Thursday, November 11, 2010

notes from childhood

I'm in the itchy red tights and witch shoes.
One of my earliest memories was my dad teaching me how to curtsy in preparation for a trip to some big, important building in Vienna.  He was a med student, so it could have been the well-known University, but the only thing that seared itself into my brain matter about the actual day of the curtsy was itchy tights and the walk next to my father through a large, fancy hall, and up a grand staircase of some sort.  The actual curtsy I've re-formed in my mind, but knowing me, it probably came off as more of a bow.

Vienna was my home the first six years of my life.  We lived in the 18th Bezirk, among all the foreigners: Indian diplomats, Hungarian dignitaries, British students.  The mid-sixties in Vienna were much less a clash than here.  For instance, hippies were non-existent. My parents attended actual balls.  My mother was chic and young and resourceful, and sewed her own ballgowns whilst wringing out our laundry in the hand-crank washer she had set up in the kitchen.

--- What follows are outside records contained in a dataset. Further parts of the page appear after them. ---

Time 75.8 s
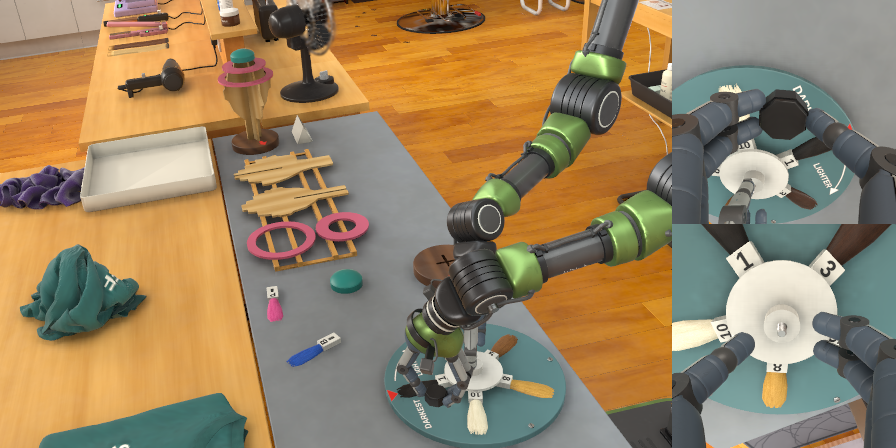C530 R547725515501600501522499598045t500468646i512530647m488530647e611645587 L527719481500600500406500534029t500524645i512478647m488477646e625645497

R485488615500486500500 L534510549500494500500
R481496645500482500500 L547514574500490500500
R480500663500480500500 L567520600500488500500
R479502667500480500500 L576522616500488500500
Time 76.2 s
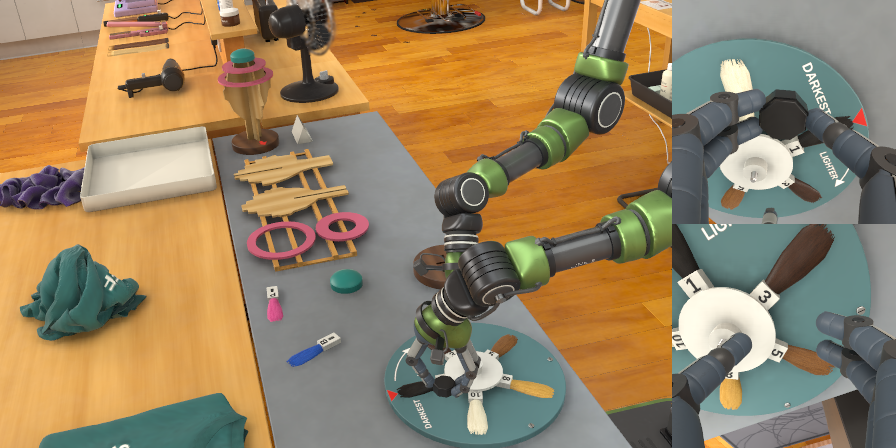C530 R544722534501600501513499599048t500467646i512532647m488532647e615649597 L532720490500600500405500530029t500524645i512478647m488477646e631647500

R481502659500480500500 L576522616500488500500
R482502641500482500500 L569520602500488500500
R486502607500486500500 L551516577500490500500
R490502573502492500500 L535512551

My best friends were an Indian brother and sister. In my memory, they were named Banti and Apu, respectively--which is odd, since Apu is a boy's name, but, whatever.  They hailed from New Delhi and had servants and great outfits.  Our families lived in a fancy apartment house which has since become Vienna's Indonesian Embassy.  Inside those wrought iron gates we tricycled and climbed a small tree.  Once, Banti took a crap in the ornate swimming pool in the backyard--his log of a turd floating by the concrete lions who seemed to avert their eyes at the sight.  I loved Banti. Together we terrorized my little sister, Patti, and threw her stuffed monkey in the well--also in the backyard. Banti's little sister was shy and mostly hid behind her governess's skirts watching her brother being scolded.

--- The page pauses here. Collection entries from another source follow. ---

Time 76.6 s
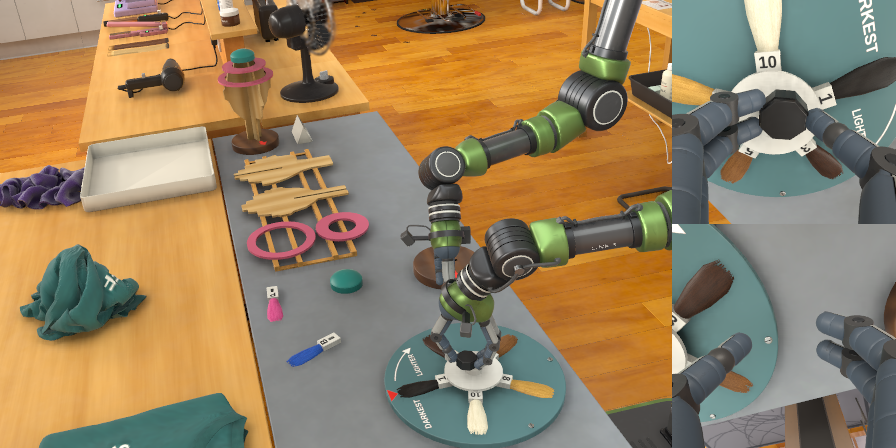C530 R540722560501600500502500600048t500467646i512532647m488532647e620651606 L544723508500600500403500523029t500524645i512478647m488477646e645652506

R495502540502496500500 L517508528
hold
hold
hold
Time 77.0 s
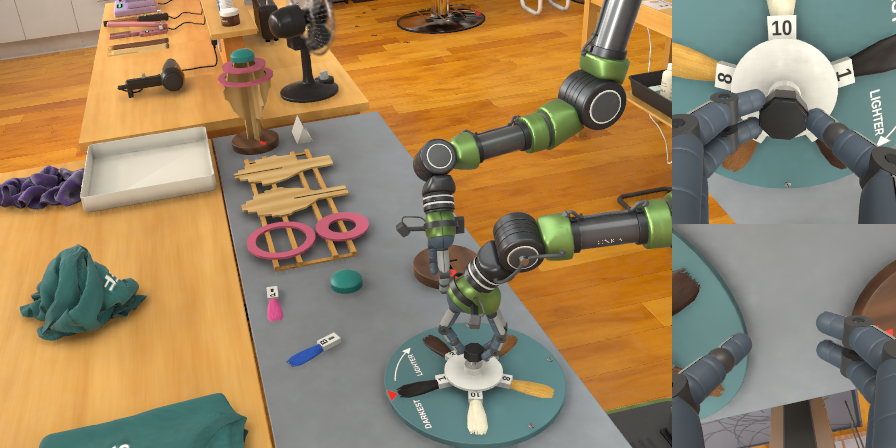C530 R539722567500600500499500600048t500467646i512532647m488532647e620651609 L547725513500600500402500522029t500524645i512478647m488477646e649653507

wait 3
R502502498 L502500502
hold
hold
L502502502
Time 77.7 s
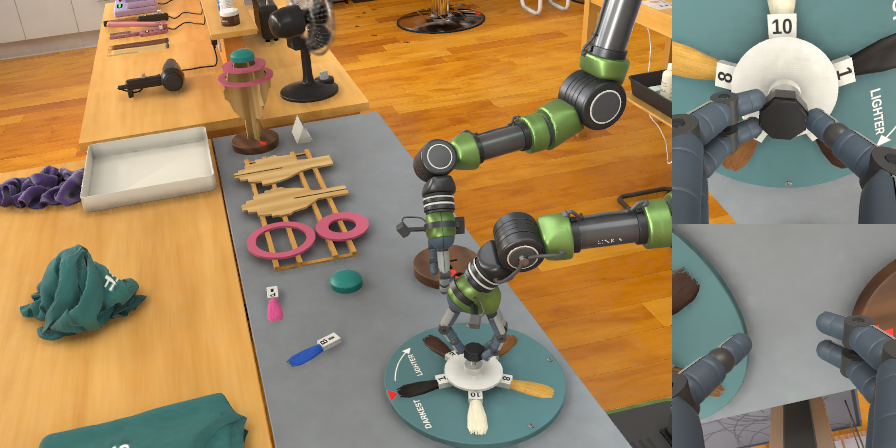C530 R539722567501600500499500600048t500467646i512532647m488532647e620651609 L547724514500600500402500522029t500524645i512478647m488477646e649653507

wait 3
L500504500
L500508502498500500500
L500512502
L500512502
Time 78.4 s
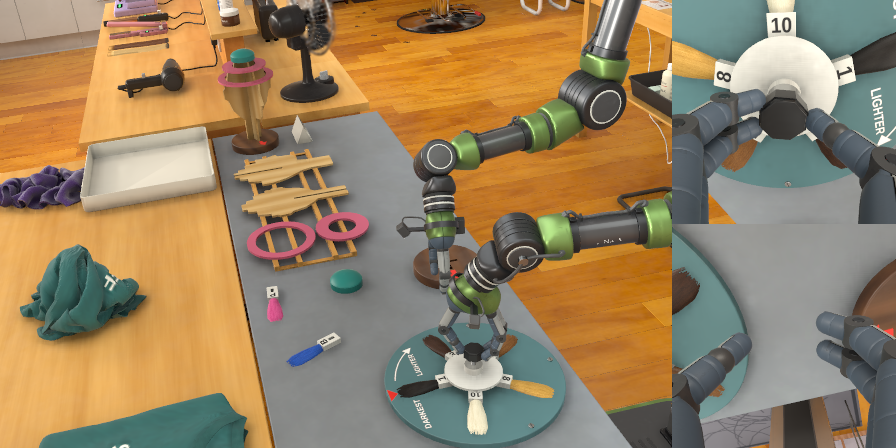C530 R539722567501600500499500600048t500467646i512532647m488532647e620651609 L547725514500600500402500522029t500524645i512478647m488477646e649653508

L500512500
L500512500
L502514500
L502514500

I've been back to Vienna only a couple of times since, and each time I've trollied out to District Eleven to press my face against the iron gates of my formative home.  My last trip, I snuck in with my son, Sam. We squeezed through the shutting gate just behind a Diplomat who'd been buzzed in, and scurried 'round the back, to the daylight basement windows at the rear of the house which had vented our small family way back when.

Disappointingly, the windows looked into office space.  Where memory recalled a small desk where my father sat typing out a paper, calling to my mother for spelling reassurance, now sat metal tables upon which reams of paper lay.

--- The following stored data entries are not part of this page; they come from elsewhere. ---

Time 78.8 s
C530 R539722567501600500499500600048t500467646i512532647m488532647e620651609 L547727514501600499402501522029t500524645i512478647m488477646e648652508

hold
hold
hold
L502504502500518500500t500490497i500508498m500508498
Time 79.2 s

Out back, no stuffed monkey in the well, no swimming pool in which to poop, and everything so much smaller.  Sam, of course, was nonplussed, as he had been with all of Europe, counting the minutes until he was free from being dragged abroad, back to his eggs and bacon breakfasts, his marathon Friends reruns. His garage poker games and furtive PBR swilling.

What will Sam's sentimental salmon-like returns to childhood entail, I wonder. He's lived in Portland since the age of two, and currently resides less than ten miles from the bulk of his many formative homes.  But then, Sam is a much more pragmatic person than myself.  Even if he had been steeped in a somewhat exotic childhood landscape, with the children of dignitaries shitting up the Rococo garden features of his frame of reference, his notation of the act wouldn't be any larger than, say, his adolescent escapades where he and his buddies guzzled a gallon of milk in the park on a dare, just to see the color of their respective vomit.

But then, that's the beauty of half-remembered sentimental journeys.  One person's sacred construct is the next's person's shrugged shoulders.

1 comment:

  1. Really loved this, Suzy. Great writing, as always.